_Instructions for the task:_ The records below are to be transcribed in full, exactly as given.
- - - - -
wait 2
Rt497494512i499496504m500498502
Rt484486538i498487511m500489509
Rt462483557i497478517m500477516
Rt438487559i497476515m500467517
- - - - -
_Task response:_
wait 2
Rt497494512i499496504m500498502
Rt484486538i498487511m500489509
Rt462483557i497478517m500477516
Rt438487559i497476515m500467517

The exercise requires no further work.